- Film poster
- Directed by: Joseph DiPietro
- Written by: Joseph DiPietro Michael Eimicke
- Produced by: Joseph DiPietro Adam Ginsberg Howard Simon
- Starring: Jennifer Polanksy Adam Ginsberg Dewey Wynn Renne Kay Ryan Kaiser Lindsay DeLuca Matthew Smolko Josephine Pizzino Stav Livne Joe Mankowski Guy Balotine
- Cinematography: J. Poisson
- Edited by: Dave Campfield Joseph DiPietro
- Production companies: LISKmovie TwitchTwitch Productions
- Distributed by: WildEye Releasing
- Release date: November 12, 2013;
- Running time: 81 minutes
- Country: United States
- Language: English

= The Long Island Serial Killer =

The Long Island Serial Killer (also known as The Gilgo Beach Murders) is a 2013 American true crime horror film loosely based on the victims of the unidentified Long Island serial killer. He is believed to have murdered ten to seventeen women on Long Island between 1996 and 2010. The film is written by Joseph DiPietro and Michael Eimicke, and directed by DiPietro.

==Plot==
A serial killer is at large in New York, murdering prostitutes and disposing their bodies on the beaches of Long Island.
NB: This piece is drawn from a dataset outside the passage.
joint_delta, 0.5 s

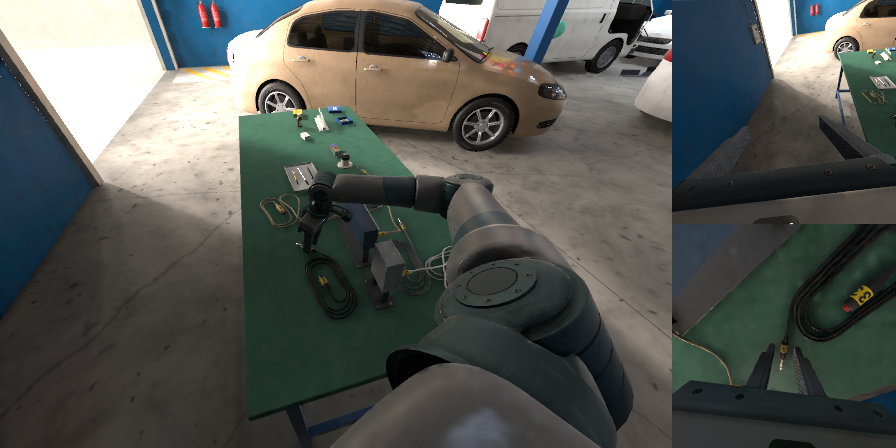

A virtuous college student turns to escorting for noble reasons, unknowingly putting herself directly in his path.

==Cast==
- Jennifer Polansky as Tina Everett
- Adam Ginsberg as The Killer
- Dewey Wynn as Mark
- Renee Kay as Sheryl Graham
- Ryan Kaiser as Jimmy
- Lindsay DeLuca as Elizabeth Stark
- Matthew Smolko as Rick
- Josephine Pizzino as Jane Everett
- Stav Livne as Sarah Coleman
- Joe Mankowski as Benjamin Harvey
- Guy Balotine as Jude
- Chrissy Laboy as Michelle Coleman
- Sara Antkowiak as Colette
- Patrick Devaney as Detective Kaplan
- Jeffrey Alan Solomon as Tyler

==Production==
The film was shot over the course of ten consecutive days, primarily in Nassau County and Manhattan, with additional scenes shot in Suffolk County, the boroughs of Queens and Brooklyn, as well as the city of Yonkers, and parts of Fairfield County, Connecticut. The film was scored using archival Production music from the KPM music library. DiPietro said the movie is "a work of fiction inspired by actual events". He did not want to make a documentary, and he explores "the lost girls" rather than focus on the killer.

==Reception==
The film premiered at Anthology Film Archives in New York City on November 12, 2013. The Huffington Post described the independent feature as a "compelling thriller about unsolved murder, the underside of the Internet, and the compulsive nature of guarding secrets."